Она, не договаривая чего-то, искательно заглянула сбоку в лицо молодого полицейского.— Как же все одно? — менторским тоном сказал Константин. — В колониальную и дальше, и товары там дороже… Отец-то заругает тебя!
— Не заругает, он у меня добрый! Что с того, что дальше — зато с вами веселей!
Молодые люди пошли рядом, то и дело сталкиваясь плечами.— А что, Анютка, — начал первым разговор Костя, поглядывая на круглые бархатные щечки попутчицы, на русый локон, выбивающийся из-под платка, — хотела бы ты быть барышней? Ходить в красивых платьях, ездить в карете? Прислугу иметь?
— Странные вы какие вещи говорите, Константин Афанасьевич, — сказала девушка, удивленно взглядывая на него голубыми круглыми глазами. — Нешто это можно? Да и зачем оно мне? Сами посудите, какая из меня барышня?! Я и так, кому надо, понравлюсь… — и она снова искательно, с тайной надеждой глянула в лицо Кричевского.
— Да ты просто так представь, чтобы помечтать! — увлеченный своей идеей, воскликнул Костя, не замечая ее призывных взглядов. — Не надо было бы тебе вставать ни свет, ни заря, не надо было бы мыть, стирать, в лавочку бегать!
— А что бы я тогда делать стала? — спросила Анютка, представив такую картину своей новой жизни. — Я-то на что?
— Ну… Ты могла бы ездить по театрам, по балам… Путешествовать, в конце концов…
— Не знаю, Константин Афанасьевич… Я так полагаю, кто где родился, там и пригодился. Но ежели только вам так будет угодно, то я могу и барышней, конечно! Невелик труд!
— Смешная ты, Анютка, — сказал Костя. — Пришли мы, вон твоя лавочка.

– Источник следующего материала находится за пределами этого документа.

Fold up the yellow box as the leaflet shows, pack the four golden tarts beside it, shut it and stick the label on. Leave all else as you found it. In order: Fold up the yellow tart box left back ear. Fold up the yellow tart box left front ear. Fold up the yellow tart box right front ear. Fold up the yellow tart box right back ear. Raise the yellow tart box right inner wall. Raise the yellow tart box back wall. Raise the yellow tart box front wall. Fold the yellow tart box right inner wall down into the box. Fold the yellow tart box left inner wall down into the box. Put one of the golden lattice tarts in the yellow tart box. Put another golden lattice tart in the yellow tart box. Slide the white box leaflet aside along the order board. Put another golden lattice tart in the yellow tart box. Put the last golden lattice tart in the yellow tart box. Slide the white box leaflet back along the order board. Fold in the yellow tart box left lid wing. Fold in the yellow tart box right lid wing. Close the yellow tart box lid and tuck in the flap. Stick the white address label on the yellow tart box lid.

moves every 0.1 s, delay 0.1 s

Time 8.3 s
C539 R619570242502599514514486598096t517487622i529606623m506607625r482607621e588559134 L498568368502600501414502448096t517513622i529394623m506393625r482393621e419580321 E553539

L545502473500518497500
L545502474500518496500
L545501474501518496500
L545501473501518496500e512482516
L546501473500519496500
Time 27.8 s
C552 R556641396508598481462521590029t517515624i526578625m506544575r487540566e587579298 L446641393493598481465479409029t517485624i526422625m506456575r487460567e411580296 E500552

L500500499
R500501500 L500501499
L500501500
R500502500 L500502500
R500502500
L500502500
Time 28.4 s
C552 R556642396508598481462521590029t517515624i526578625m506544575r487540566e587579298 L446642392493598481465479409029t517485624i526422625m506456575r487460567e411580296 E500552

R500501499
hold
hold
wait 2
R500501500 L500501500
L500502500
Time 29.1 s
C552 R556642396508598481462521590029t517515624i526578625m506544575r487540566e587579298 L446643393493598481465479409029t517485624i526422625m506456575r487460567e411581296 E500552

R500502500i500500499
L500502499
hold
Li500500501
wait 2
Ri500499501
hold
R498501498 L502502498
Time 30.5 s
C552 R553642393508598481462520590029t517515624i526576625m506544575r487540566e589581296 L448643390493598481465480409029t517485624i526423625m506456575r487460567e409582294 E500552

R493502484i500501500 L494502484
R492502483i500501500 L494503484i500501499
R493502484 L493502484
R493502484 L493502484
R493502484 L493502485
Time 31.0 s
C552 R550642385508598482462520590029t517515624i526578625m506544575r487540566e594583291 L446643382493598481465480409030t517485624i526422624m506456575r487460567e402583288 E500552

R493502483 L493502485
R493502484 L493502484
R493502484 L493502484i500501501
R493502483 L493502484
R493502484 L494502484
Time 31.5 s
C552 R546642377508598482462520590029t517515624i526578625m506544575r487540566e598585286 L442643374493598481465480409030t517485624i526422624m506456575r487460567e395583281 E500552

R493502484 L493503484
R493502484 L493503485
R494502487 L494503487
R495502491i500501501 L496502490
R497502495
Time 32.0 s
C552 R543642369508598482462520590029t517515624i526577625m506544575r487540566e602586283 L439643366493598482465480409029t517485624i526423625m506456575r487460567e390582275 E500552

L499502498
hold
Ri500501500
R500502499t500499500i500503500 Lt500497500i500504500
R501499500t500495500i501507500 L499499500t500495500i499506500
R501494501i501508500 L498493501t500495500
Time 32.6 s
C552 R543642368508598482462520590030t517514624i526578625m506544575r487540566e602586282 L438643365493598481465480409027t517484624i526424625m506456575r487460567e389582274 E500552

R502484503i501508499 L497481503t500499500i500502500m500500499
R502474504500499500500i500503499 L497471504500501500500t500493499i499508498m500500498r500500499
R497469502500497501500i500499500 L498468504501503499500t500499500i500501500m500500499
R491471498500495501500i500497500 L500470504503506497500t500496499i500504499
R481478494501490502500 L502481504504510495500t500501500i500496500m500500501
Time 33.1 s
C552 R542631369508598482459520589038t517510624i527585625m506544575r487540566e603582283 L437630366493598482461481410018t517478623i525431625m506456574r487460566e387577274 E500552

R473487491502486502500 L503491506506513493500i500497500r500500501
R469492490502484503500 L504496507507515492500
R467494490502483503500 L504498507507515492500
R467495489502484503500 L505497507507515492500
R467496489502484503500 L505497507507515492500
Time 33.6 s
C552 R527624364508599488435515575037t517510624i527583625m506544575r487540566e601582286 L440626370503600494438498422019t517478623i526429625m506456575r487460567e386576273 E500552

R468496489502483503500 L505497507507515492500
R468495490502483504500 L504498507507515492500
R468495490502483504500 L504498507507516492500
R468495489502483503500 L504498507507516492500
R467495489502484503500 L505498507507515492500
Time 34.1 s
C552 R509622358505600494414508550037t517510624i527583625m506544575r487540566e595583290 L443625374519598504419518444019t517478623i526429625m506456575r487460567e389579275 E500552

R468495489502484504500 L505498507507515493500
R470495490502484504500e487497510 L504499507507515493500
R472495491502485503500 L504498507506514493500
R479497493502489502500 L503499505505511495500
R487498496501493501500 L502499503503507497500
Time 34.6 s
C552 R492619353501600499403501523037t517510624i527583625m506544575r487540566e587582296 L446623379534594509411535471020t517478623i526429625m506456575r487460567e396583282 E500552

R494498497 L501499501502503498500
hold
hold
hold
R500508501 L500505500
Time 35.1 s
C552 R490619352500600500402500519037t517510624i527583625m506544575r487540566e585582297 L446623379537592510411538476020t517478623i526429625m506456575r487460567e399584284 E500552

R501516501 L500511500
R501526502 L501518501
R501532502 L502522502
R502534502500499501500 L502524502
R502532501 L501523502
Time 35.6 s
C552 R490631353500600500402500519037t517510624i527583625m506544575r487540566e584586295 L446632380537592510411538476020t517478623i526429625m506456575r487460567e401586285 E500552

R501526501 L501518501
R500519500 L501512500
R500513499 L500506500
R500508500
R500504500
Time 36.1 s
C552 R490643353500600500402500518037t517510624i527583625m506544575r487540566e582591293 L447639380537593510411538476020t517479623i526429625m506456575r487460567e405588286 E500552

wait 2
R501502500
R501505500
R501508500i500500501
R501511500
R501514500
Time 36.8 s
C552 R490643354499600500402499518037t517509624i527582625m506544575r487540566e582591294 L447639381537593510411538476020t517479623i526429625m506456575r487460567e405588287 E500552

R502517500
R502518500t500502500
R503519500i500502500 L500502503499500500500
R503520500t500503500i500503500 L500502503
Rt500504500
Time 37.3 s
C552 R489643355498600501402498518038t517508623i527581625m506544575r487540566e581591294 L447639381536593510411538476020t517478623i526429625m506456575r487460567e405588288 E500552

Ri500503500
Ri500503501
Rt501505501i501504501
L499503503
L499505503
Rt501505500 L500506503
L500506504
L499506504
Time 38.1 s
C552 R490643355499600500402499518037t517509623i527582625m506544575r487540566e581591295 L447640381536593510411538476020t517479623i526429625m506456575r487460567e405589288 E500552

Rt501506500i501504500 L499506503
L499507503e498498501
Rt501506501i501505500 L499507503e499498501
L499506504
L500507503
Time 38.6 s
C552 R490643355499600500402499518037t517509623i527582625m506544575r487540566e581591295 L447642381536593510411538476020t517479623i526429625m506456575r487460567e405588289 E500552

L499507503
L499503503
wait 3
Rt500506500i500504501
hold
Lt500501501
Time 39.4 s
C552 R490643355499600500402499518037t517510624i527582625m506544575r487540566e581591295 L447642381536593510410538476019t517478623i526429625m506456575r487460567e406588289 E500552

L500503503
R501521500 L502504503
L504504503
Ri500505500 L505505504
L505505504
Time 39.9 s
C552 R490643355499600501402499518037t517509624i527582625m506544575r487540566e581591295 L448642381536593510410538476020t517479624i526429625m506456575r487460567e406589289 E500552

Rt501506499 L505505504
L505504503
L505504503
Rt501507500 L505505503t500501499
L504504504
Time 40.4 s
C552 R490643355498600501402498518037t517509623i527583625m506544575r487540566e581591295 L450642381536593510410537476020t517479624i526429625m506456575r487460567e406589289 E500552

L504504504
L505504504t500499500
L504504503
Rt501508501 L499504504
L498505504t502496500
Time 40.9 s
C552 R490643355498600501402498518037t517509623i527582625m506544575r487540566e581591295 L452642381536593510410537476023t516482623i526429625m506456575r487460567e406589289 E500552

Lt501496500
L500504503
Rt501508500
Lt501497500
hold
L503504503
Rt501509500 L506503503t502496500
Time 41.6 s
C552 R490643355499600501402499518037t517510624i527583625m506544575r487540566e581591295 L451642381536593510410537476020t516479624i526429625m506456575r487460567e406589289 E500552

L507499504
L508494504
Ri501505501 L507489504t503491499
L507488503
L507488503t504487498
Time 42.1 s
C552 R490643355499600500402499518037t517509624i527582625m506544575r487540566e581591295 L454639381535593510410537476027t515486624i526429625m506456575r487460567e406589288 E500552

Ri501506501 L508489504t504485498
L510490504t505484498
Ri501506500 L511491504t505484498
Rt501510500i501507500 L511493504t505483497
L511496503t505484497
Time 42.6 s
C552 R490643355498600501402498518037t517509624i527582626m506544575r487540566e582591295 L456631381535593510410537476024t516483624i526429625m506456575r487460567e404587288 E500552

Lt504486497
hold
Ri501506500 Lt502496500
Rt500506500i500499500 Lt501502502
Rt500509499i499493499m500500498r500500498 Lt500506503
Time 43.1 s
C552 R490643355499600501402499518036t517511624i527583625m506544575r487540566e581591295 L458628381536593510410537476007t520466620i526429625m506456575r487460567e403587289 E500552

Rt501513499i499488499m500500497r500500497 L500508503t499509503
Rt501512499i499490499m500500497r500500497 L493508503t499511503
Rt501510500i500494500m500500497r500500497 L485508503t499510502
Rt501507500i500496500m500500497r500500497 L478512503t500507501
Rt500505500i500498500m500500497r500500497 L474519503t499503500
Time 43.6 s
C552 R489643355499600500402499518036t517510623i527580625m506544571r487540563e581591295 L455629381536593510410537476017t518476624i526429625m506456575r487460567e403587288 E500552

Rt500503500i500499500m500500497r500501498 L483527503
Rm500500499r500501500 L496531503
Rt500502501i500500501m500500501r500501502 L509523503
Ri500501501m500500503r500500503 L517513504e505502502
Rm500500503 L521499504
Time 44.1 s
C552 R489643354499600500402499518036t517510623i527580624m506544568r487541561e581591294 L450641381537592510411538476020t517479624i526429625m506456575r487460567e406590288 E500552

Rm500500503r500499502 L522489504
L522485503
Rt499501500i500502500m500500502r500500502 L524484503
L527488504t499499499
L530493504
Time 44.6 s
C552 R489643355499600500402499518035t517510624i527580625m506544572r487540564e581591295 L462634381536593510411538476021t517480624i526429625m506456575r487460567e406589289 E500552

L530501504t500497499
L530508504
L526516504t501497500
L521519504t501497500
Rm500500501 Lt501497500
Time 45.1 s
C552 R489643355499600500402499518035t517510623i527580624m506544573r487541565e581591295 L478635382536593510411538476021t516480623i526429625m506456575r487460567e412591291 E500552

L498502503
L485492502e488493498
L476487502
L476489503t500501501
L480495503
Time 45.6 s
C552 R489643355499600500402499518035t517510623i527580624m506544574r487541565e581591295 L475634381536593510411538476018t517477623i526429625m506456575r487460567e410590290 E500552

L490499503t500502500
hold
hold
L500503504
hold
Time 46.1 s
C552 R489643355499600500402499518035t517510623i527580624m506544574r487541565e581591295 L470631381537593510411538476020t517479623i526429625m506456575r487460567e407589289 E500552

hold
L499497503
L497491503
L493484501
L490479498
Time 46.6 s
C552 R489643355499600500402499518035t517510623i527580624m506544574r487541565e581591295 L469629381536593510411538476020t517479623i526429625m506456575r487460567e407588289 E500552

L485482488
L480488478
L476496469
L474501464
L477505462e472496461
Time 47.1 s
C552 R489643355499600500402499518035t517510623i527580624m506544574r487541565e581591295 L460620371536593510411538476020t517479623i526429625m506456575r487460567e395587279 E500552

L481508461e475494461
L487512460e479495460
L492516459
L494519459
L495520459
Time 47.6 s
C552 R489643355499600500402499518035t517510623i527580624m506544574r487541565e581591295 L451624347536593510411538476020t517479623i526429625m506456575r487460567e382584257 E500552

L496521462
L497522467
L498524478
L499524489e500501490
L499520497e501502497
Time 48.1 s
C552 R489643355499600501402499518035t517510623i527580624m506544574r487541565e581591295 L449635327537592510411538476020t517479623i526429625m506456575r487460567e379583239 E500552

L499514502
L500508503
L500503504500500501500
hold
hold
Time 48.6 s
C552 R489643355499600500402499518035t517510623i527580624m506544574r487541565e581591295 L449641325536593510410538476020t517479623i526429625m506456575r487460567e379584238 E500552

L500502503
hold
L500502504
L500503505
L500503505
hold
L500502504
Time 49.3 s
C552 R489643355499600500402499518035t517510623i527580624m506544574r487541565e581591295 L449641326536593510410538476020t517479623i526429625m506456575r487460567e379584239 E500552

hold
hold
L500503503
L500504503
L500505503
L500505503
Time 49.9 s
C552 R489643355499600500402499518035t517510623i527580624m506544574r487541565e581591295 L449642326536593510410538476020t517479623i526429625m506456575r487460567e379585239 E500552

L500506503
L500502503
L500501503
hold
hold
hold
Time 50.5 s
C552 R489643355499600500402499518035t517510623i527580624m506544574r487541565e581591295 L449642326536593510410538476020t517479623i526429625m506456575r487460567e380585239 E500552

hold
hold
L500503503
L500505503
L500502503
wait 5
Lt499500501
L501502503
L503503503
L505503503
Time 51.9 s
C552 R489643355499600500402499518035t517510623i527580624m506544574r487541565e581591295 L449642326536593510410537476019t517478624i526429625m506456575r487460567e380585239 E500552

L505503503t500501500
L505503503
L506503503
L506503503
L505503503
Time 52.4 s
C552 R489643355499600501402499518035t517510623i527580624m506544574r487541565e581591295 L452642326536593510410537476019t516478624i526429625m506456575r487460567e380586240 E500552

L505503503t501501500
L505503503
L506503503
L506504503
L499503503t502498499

Остановившись и припомнив, что в подпитии уже целовался с Анюткой Варвариной на Петькино восемнадцатилетие, охваченный вдруг неутоленным ночным желанием, он наклонился и покровительственно поцеловал ее прямо в губки бантиком, пытаясь повторить тот шаловливый поцелуй, сорванный украдкой, в темноте. Вышло, однако, совсем иное. Девушка рванулась вдруг ему навстречу, привстала на носочки и, охватив его свободной от кошелки рукой за шею, припала к его губам, не дыша, притянула к себе, впилась так жарко, что губы его мимовольно ответили на ее порывы. Два молодых приказчика у дверей лавки заухали, засвистели, забили в ладоши. Когда дыхание ее иссякло, Анютка отшатнулась, закрыла рдеющее лицо рукой и побежала прочь, позабыв про лавку и покупки, болтая плетенкой, смешно вскидывая по сторонам белые валенки с черными галошками. Проводив ее взглядом, Костя вознамерился было разобраться с наглыми приказчиками, да те предусмотрительно скрылись в лавке. Оставшись один на улице, недоумевая, как же это могло случиться, молодой Кричевский, трогая горящие губы пальцами, в смятенных чувствах побрел в больницу, которая была уже в двух шагах от него. Свора приблудных больничных псов на заднем дворе встретила его, как доброго знакомого, виляя разномастными хвостами. Потрепав под челюстью и за ушами своих любимцев, Костик осторожно, чтобы не столкнуться ненароком с папенькой, с черного хода проник в больницу, в которой практически вырос. Избегая встречи с персоналом, который весь знал его с малолетства, помощник станового пристава на цыпочках поднялся на второй этаж, где лежали тяжелобольные и где располагалась палата раненого инженера Лейхфельда, и едва завернул за угол беленого коридора, сразу столкнулся с маленьким доктором Гейкингом, желчным и недовольным, по обыкновению.